🤖 AI Summary
Current foundation models struggle to simultaneously satisfy service robots’ requirements for distributed perception, geometrically reliable manipulation, and proactive human-robot collaboration; scaling model size alone does not ensure autonomy in human environments. This paper proposes an embodied multi-agent architecture wherein a large language model (LLM) serves as the coordination hub, decoupling perception, planning, actuation, and human delegation into modular, interoperable components to form a closed-loop system. We introduce three key innovations: (1) perception-dependent hierarchical planning, (2) failure-driven reflective reasoning, and (3) dynamic human delegation strategies—collectively enhancing geometric grounding and social adaptability. Over a three-month open deployment across heterogeneous robotic platforms, our approach achieves significant improvements in task success rate, environmental generalization, and collaborative efficiency. Results empirically validate multi-agent orchestration—not monolithic LLM scaling—as a practical, scalable pathway toward deployable embodied intelligence.
📝 Abstract
Foundation models have become central to unifying perception and planning in robotics, yet real-world deployment exposes a mismatch between their monolithic assumption that a single model can handle all cognitive functions and the distributed, dynamic nature of practical service workflows. Vision-language models offer strong semantic understanding but lack embodiment-aware action capabilities while relying on hand-crafted skills. Vision-Language-Action policies enable reactive manipulation but remain brittle across embodiments, weak in geometric grounding, and devoid of proactive collaboration mechanisms. These limitations indicate that scaling a single model alone cannot deliver reliable autonomy for service robots operating in human-populated settings.
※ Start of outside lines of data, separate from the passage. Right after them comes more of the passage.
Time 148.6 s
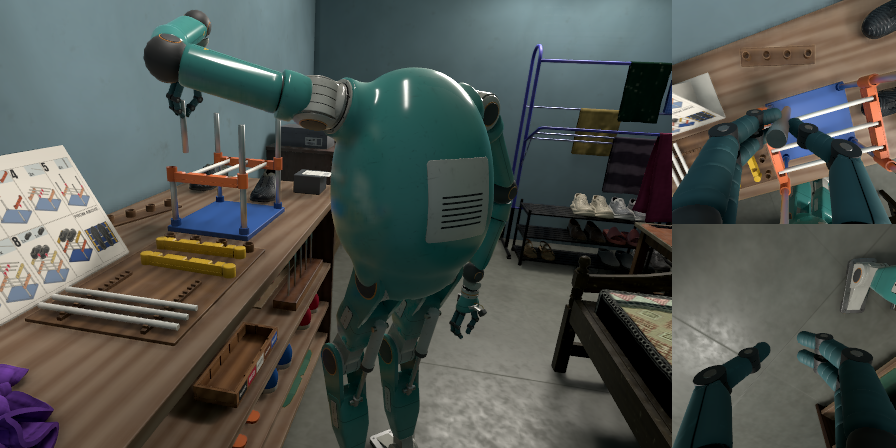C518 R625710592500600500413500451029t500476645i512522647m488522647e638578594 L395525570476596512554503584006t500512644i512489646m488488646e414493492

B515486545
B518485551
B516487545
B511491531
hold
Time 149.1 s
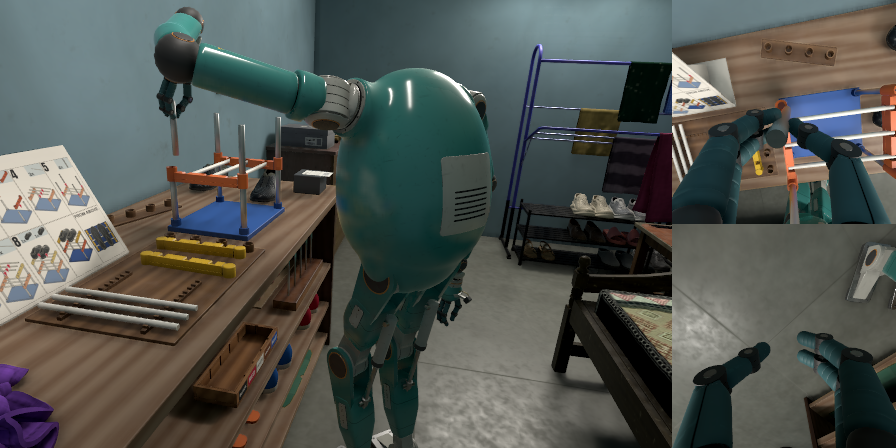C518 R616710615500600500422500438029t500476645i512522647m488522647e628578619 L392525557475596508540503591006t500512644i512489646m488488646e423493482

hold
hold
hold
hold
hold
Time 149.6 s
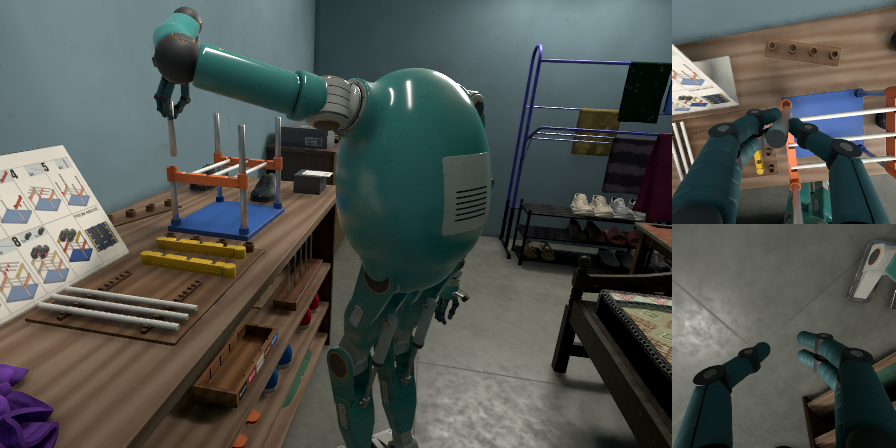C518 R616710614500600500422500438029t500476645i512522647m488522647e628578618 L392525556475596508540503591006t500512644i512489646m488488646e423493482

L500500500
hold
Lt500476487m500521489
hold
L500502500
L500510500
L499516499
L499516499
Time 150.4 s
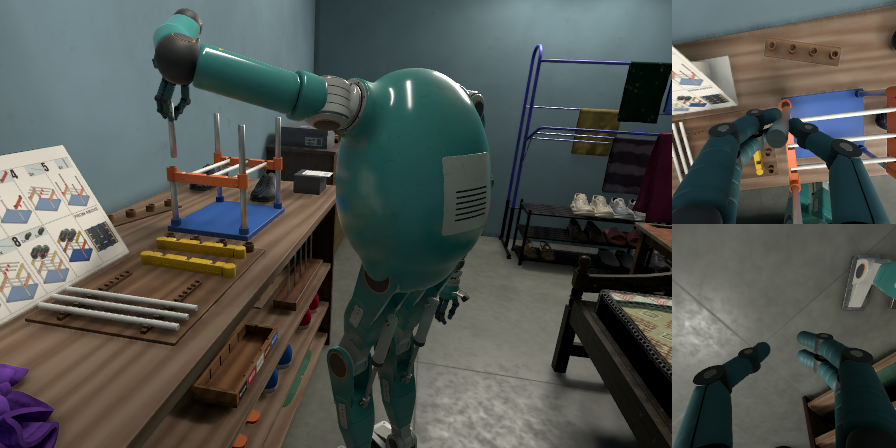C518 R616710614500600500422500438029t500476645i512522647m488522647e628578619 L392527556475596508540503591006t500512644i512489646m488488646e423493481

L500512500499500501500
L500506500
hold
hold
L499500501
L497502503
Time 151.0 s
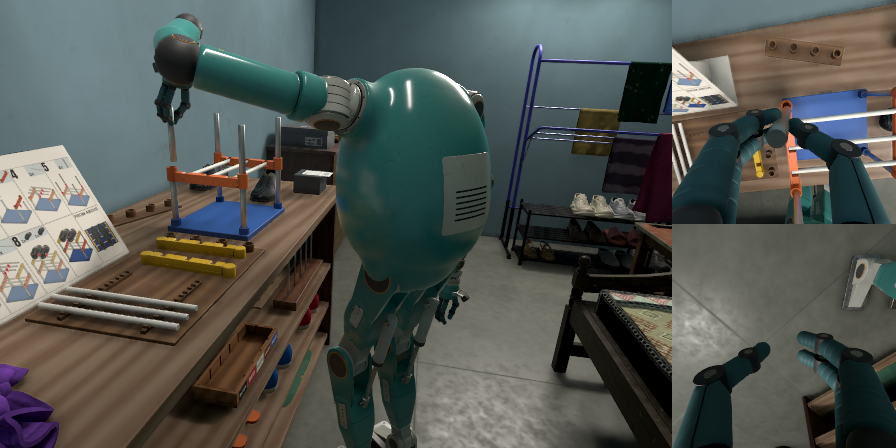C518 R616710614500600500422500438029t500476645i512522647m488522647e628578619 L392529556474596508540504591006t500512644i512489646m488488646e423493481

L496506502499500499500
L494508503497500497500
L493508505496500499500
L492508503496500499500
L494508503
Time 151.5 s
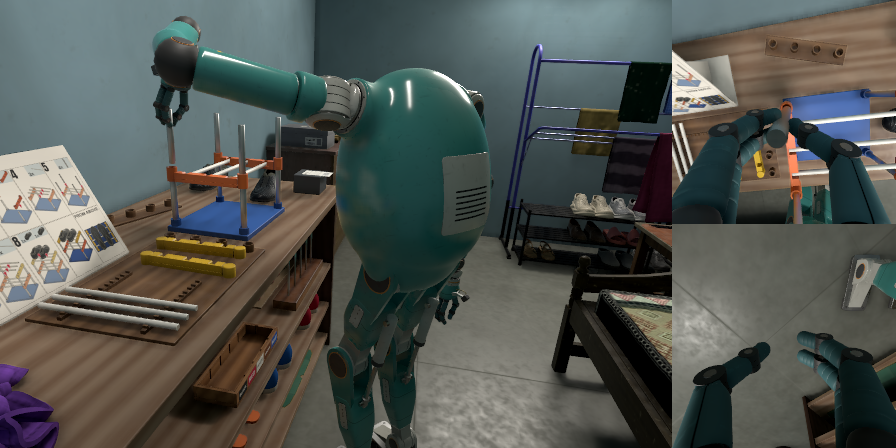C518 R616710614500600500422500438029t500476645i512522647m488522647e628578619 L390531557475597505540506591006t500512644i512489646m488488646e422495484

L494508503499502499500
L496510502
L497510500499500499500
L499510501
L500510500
To address this gap, we present InteractGen, an LLM-powered multi-agent framework that decomposes robot intelligence into specialized agents for continuous perception, dependency-aware planning, decision and verification, failure reflection, and dynamic human delegation, treating foundation models as regulated components within a closed-loop collective. Deployed on a heterogeneous robot team and evaluated in a three-month open-use study, InteractGen improves task success, adaptability, and human-robot collaboration, providing evidence that multi-agent orchestration offers a more feasible path toward socially grounded service autonomy than further scaling standalone models.